I had a similar experience in the first lockdown when garden centres opened up again.

It was a plant nursery, so almost completely outside and this woman was walking around with her arms outstretched, looking incredibly anxious. It was both comical and incredibly sad. I posted about it at the time.

User158340 · 07/12/2020 19:28

@OverTheRainbow88

I would suggest avoiding supermarkets on weekends.
I go the supermarket at about 7am on a Monday morning for weekly shop before I start wfh. There's hardly anyone there. In and out in 15 minutes.

Unless I need to go into the chemist I don't go indoors anywhere else.

User158340 · 07/12/2020 19:58

@Changechangychange

There was a woman walking around Liberty’s on Saturday with her arms outstretched to try to keep people 2m away. Shoving people out of the way as she went. She pushed me head first into another couple as she barged past me (I was stationary and looking at something). Completely futile as well, it was rammed in there.

If you don’t want people too close to you, why on earth would you go shopping on Regent Street on the first Saturday afternoon after lockdown, in the run up to Christmas? Surely you realise it will be busy? But no, you are totally reasonable to go to Regent Street yourself, it is all those other people being selfish and ruining it for you. Some people have just taken leave of their senses.

Maybe she was trying to be Kate Winslet on Titanic.
Peaseblossom22 · 07/12/2020 20:25

Like a PP I rarely see any of these behaviours . I was in John Lewis this morning and then Waitrose, the only person I saw not wearing a mask was a member of staff with an exemption lanyard . People queued quietly and on the spots for the checkout and everyone was very nicely nicely about looking at presents etc standing back for people waiting their turn . Then went into small local town to pick up an order, same again .
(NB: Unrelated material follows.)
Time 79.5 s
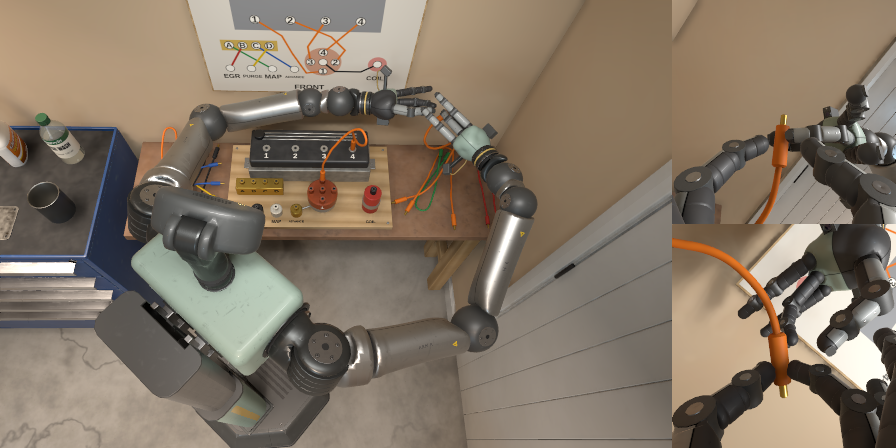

We are in an area with very low cases roughly 50:100,000 and in some parts of the county even lower , it does beg the question have we got lower cases because people in this area have been keeping to the rules?

1dayatatime · 07/12/2020 23:35

Refractory
So 60,000 plus deaths and all the people who have survived being in a coma for months only to have serious long term health issues is acceptable then?
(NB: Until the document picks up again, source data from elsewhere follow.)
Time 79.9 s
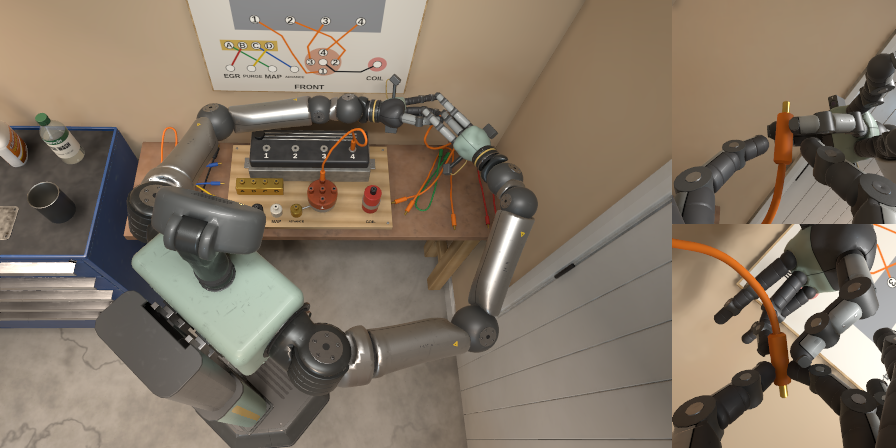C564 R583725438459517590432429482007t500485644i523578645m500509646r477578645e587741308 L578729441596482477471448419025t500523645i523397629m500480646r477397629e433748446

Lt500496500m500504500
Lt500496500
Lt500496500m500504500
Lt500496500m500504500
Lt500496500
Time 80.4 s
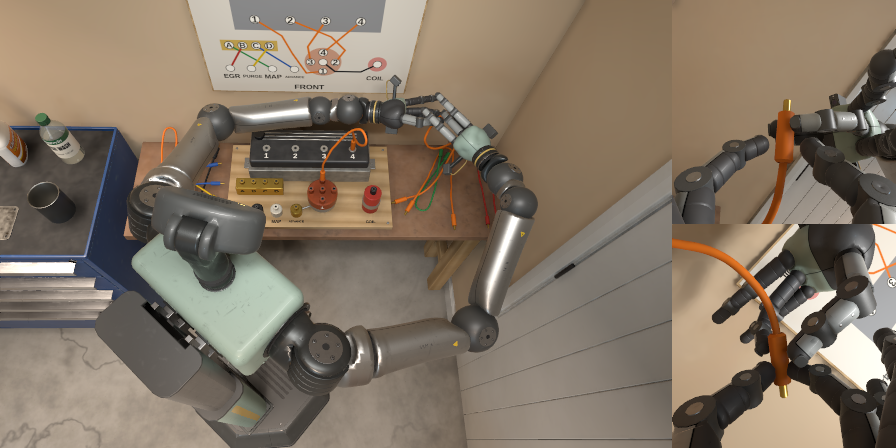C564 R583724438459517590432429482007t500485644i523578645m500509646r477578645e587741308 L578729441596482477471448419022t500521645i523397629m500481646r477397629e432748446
Should it really just be a case of survival of the fittest just so that people are not inconvenienced? confused

I can see that you've resorted to the usual rhetoric (it's fine for people to die, then, is it) to make people feel guilty about desiring normalcy, it's really quite normal for 60,000 elderly and infirm people to die in the UK every year (quite a lot more, actually); or even not so elderly but infirm people to die, or fall into a coma. That's just life for you, people catch viruses and die.
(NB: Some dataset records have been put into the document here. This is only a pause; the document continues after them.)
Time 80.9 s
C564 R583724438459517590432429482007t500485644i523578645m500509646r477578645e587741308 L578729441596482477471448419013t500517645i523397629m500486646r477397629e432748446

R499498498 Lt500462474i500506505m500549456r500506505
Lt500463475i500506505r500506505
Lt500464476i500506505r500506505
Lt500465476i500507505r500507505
So yes it's 'acceptable'.
The figures are only that low because we made laws and forced stupid people to follow them. If you didn't understand that the last 100 times it was explained you never will now so just stop trying and just obey the laws.
^
+++++++
^
But there is no way of proving one way or the other if the rules did or did not make any significant difference. You could equally argue that if Vit D tablets had been widely distributed then the deaths would be halved or if there were no restrictions then deaths would be in the millions etc etc. The fact is there is no way of knowing what would or would not have happened if different rules were followed, especially as there is no consensus even in the scientific community on what the best measures are.

Quaagars · 08/12/2020 01:03

@prunetang

Because otherwise you will drive yourself mad stressing about what others are, or are not doing
You can only control what you do and how you behave

That's exactly how I see it.
I was stood in the supermarket queue the other day (mask on) and someone behind me was clearly oblivious to the markers on the floor as to where should stand and was literally right behind me.
Admit it felt a bit weird, not used to it now lol but let it slide.
I can't control other people's behaviour, only my own so I'll just have to carry on being sensible and being me as much as I can and not stress over others reactions.